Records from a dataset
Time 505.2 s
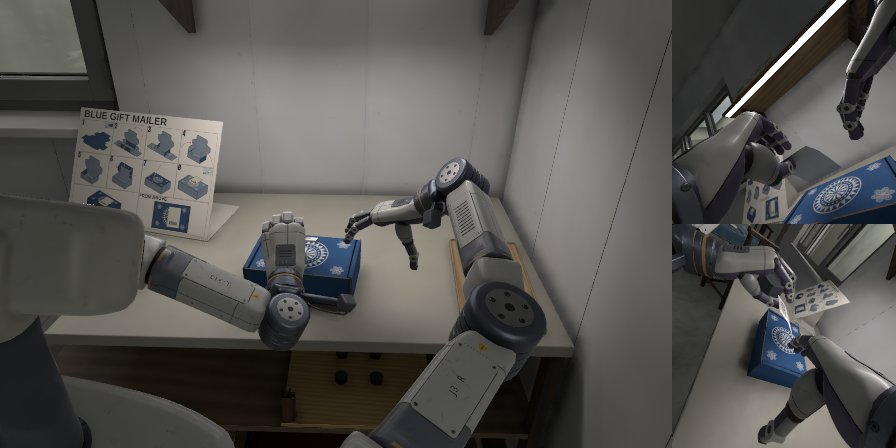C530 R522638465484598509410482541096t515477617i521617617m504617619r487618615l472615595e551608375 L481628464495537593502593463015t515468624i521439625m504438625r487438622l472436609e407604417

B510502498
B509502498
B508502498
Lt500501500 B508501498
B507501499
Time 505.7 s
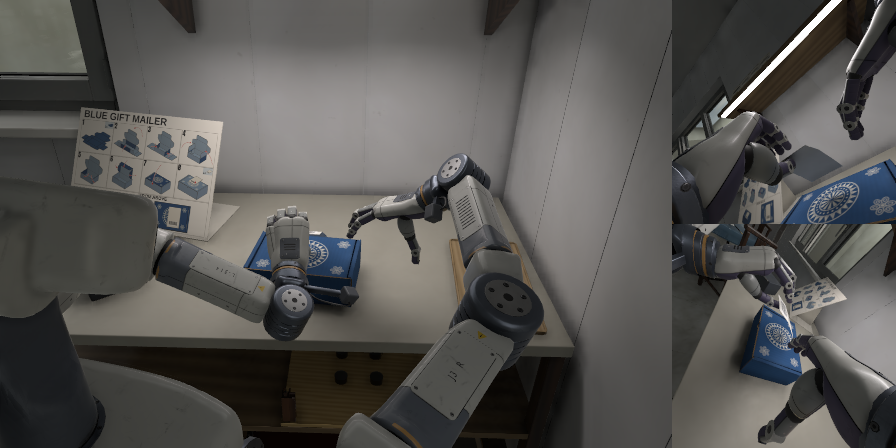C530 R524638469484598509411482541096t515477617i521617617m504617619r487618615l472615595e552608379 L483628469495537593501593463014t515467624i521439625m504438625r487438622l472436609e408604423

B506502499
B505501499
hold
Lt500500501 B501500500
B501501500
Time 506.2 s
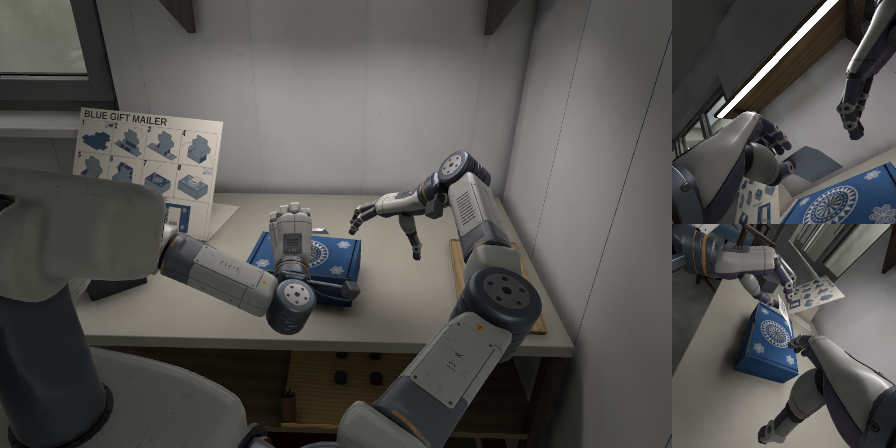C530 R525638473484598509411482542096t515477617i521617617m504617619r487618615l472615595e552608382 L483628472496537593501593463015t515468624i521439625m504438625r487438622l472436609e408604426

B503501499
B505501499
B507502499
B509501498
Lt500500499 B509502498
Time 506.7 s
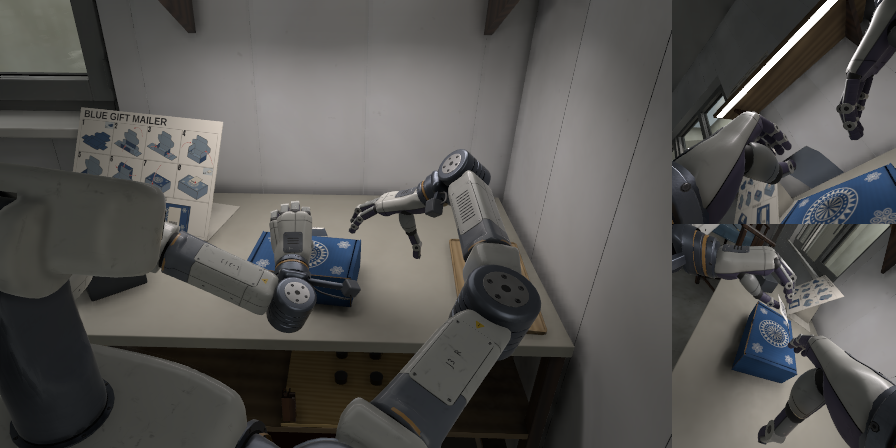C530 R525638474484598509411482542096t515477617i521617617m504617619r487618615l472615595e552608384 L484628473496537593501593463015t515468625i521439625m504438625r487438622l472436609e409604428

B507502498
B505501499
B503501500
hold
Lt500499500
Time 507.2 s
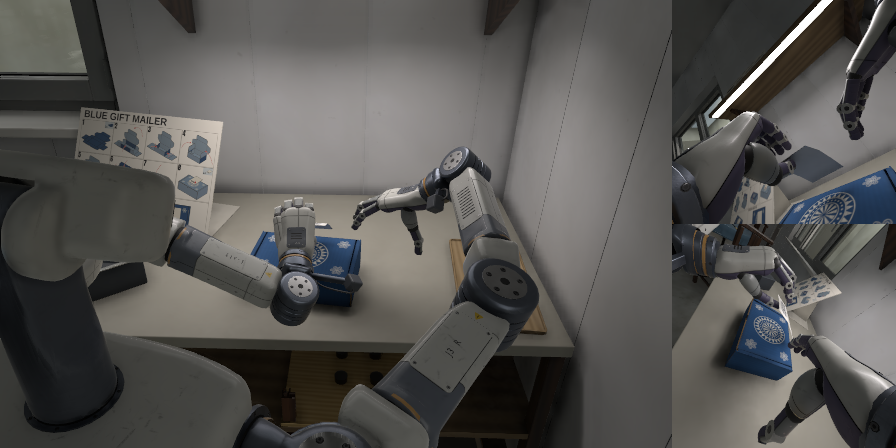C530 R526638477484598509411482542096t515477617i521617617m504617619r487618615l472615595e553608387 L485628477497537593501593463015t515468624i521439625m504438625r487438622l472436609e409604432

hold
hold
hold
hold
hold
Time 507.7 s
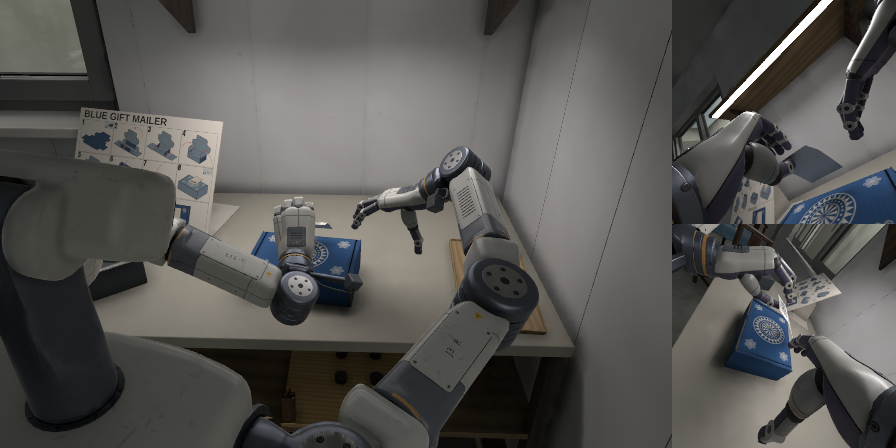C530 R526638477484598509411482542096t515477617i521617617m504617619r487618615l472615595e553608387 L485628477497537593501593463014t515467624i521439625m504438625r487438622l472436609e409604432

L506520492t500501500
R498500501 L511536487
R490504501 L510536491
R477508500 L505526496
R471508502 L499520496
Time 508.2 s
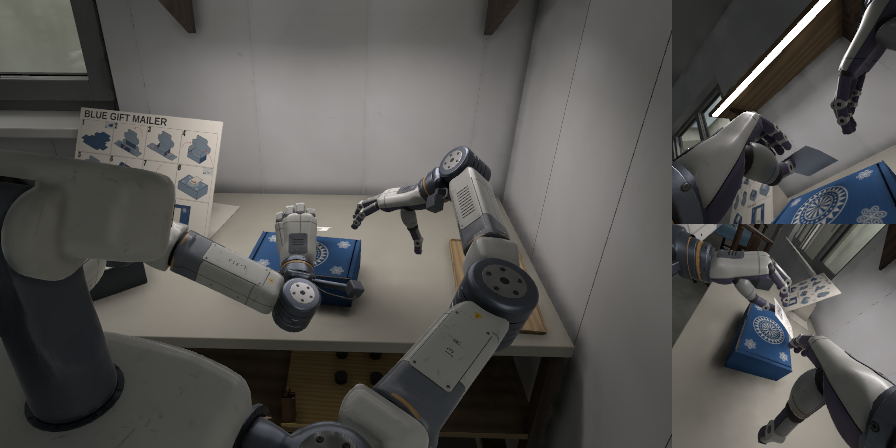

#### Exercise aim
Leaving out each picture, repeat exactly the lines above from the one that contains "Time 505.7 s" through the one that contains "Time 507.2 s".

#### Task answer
Time 505.7 s
C530 R524638469484598509411482541096t515477617i521617617m504617619r487618615l472615595e552608379 L483628469495537593501593463014t515467624i521439625m504438625r487438622l472436609e408604423

B506502499
B505501499
hold
Lt500500501 B501500500
B501501500
Time 506.2 s
C530 R525638473484598509411482542096t515477617i521617617m504617619r487618615l472615595e552608382 L483628472496537593501593463015t515468624i521439625m504438625r487438622l472436609e408604426

B503501499
B505501499
B507502499
B509501498
Lt500500499 B509502498
Time 506.7 s
C530 R525638474484598509411482542096t515477617i521617617m504617619r487618615l472615595e552608384 L484628473496537593501593463015t515468625i521439625m504438625r487438622l472436609e409604428

B507502498
B505501499
B503501500
hold
Lt500499500
Time 507.2 s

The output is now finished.